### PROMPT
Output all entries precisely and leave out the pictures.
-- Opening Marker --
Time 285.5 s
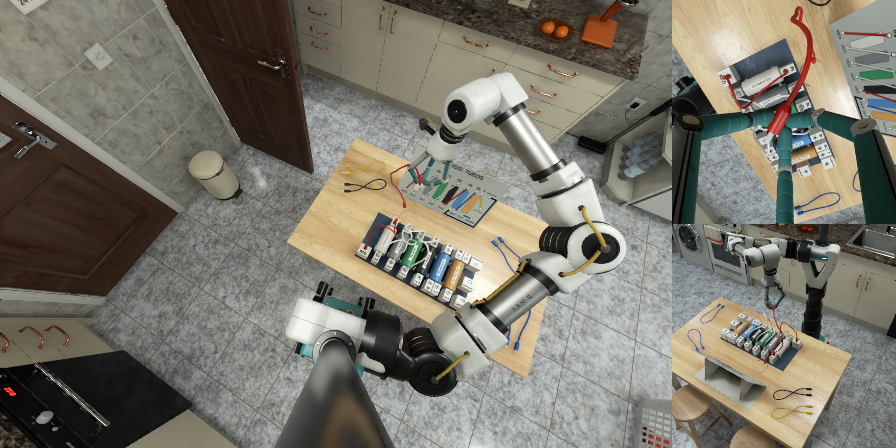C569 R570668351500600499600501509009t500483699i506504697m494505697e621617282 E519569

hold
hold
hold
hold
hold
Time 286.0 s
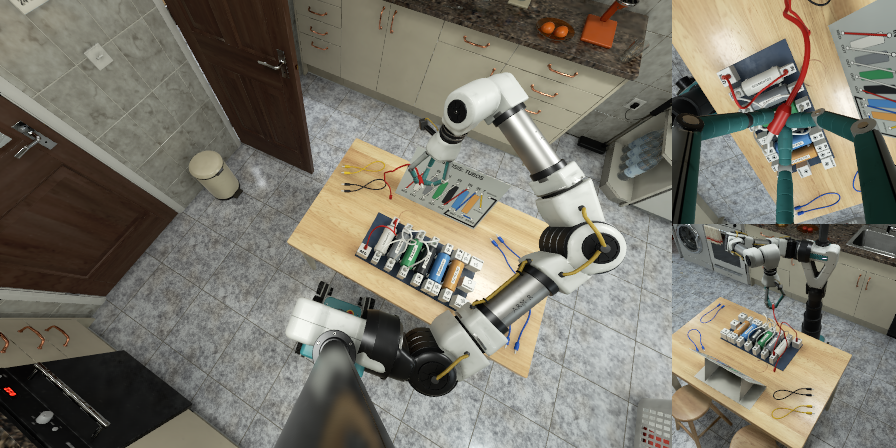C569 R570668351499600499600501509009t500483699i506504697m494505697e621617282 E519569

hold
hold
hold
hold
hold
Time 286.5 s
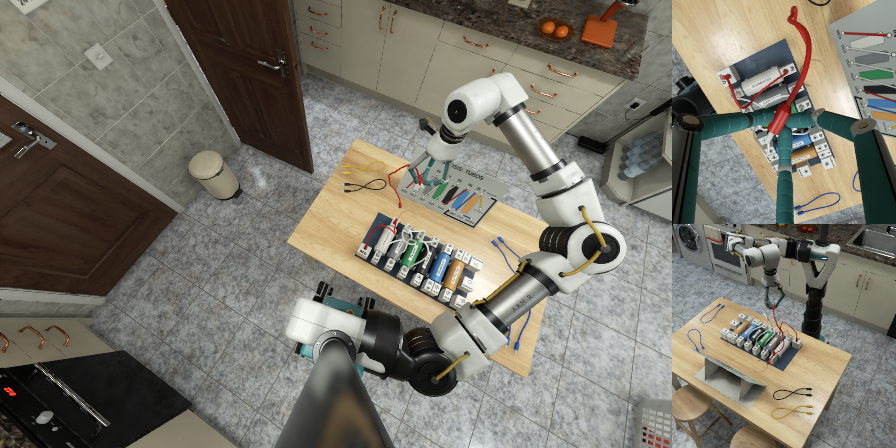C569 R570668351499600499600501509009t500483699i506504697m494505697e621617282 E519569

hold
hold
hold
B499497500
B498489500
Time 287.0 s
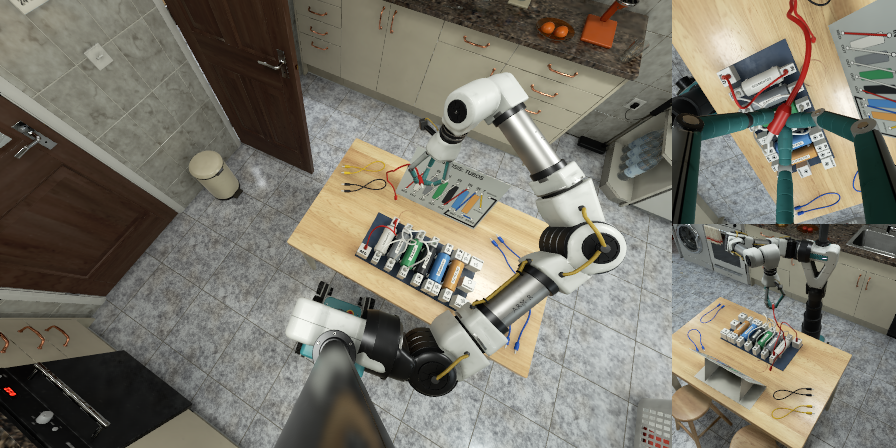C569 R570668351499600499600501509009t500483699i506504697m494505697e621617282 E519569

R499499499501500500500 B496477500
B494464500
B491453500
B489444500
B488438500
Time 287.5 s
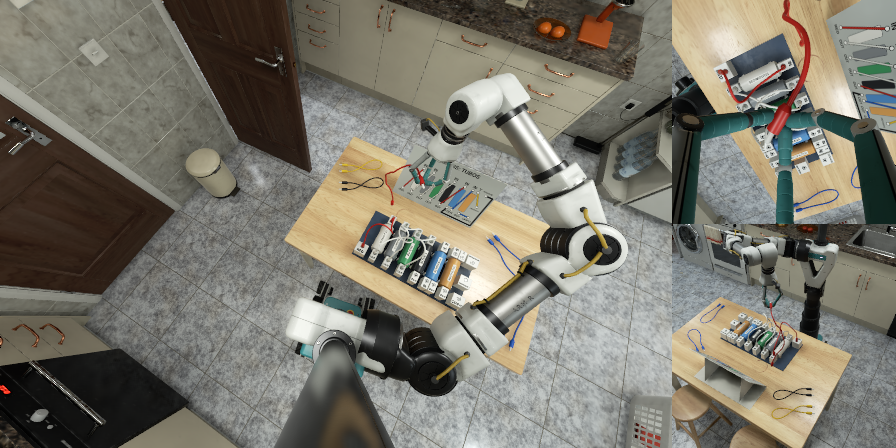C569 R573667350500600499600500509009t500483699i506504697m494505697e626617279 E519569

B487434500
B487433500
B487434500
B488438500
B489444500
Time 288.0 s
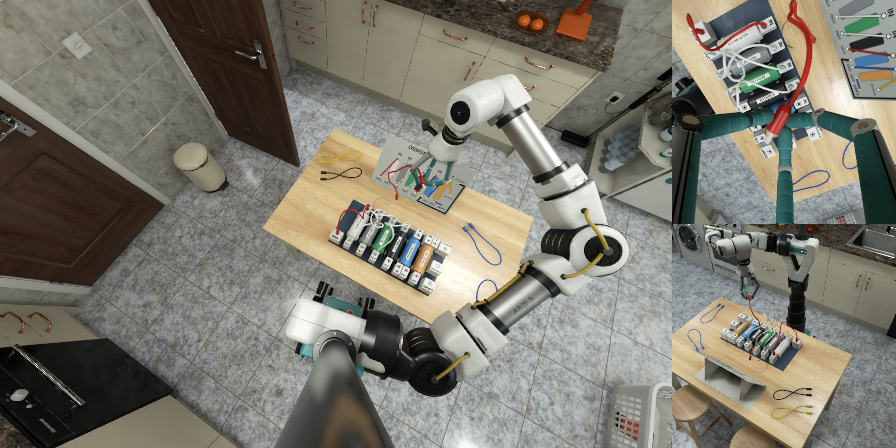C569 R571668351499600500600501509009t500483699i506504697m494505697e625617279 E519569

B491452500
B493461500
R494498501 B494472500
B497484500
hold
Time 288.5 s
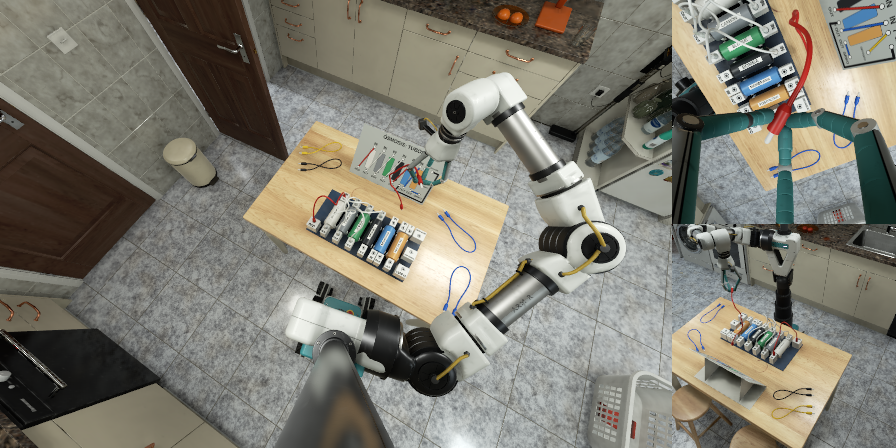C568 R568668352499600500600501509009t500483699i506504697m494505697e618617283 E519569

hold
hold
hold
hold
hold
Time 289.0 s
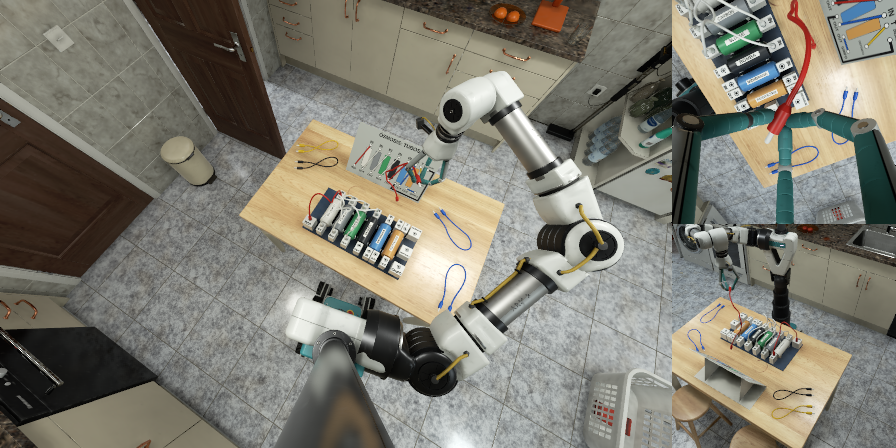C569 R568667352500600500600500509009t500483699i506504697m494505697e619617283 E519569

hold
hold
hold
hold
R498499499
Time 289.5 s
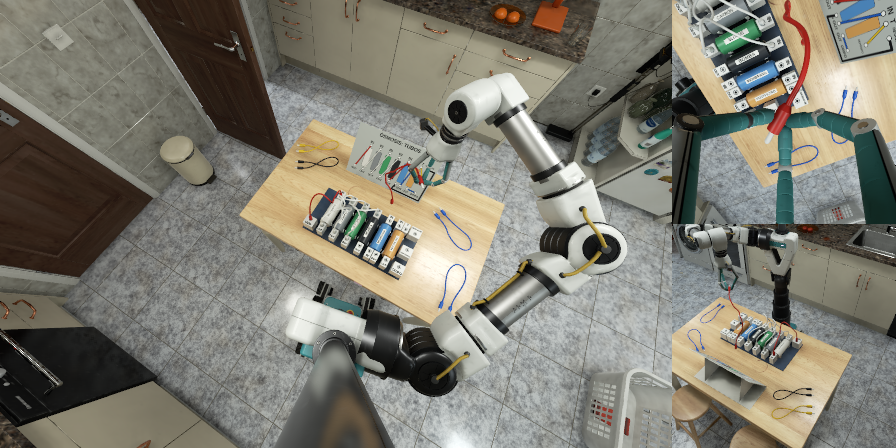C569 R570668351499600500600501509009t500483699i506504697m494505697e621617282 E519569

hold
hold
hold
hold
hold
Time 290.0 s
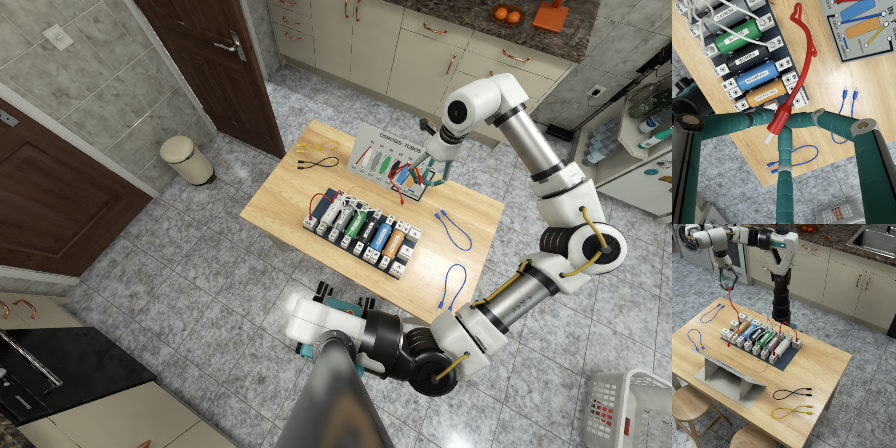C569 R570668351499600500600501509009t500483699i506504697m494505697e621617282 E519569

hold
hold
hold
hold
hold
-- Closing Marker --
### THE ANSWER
Time 285.5 s
C569 R570668351500600499600501509009t500483699i506504697m494505697e621617282 E519569

hold
hold
hold
hold
hold
Time 286.0 s
C569 R570668351499600499600501509009t500483699i506504697m494505697e621617282 E519569

hold
hold
hold
hold
hold
Time 286.5 s
C569 R570668351499600499600501509009t500483699i506504697m494505697e621617282 E519569

hold
hold
hold
B499497500
B498489500
Time 287.0 s
C569 R570668351499600499600501509009t500483699i506504697m494505697e621617282 E519569

R499499499501500500500 B496477500
B494464500
B491453500
B489444500
B488438500
Time 287.5 s
C569 R573667350500600499600500509009t500483699i506504697m494505697e626617279 E519569

B487434500
B487433500
B487434500
B488438500
B489444500
Time 288.0 s
C569 R571668351499600500600501509009t500483699i506504697m494505697e625617279 E519569

B491452500
B493461500
R494498501 B494472500
B497484500
hold
Time 288.5 s
C568 R568668352499600500600501509009t500483699i506504697m494505697e618617283 E519569

hold
hold
hold
hold
hold
Time 289.0 s
C569 R568667352500600500600500509009t500483699i506504697m494505697e619617283 E519569

hold
hold
hold
hold
R498499499
Time 289.5 s
C569 R570668351499600500600501509009t500483699i506504697m494505697e621617282 E519569

hold
hold
hold
hold
hold
Time 290.0 s
C569 R570668351499600500600501509009t500483699i506504697m494505697e621617282 E519569

hold
hold
hold
hold
hold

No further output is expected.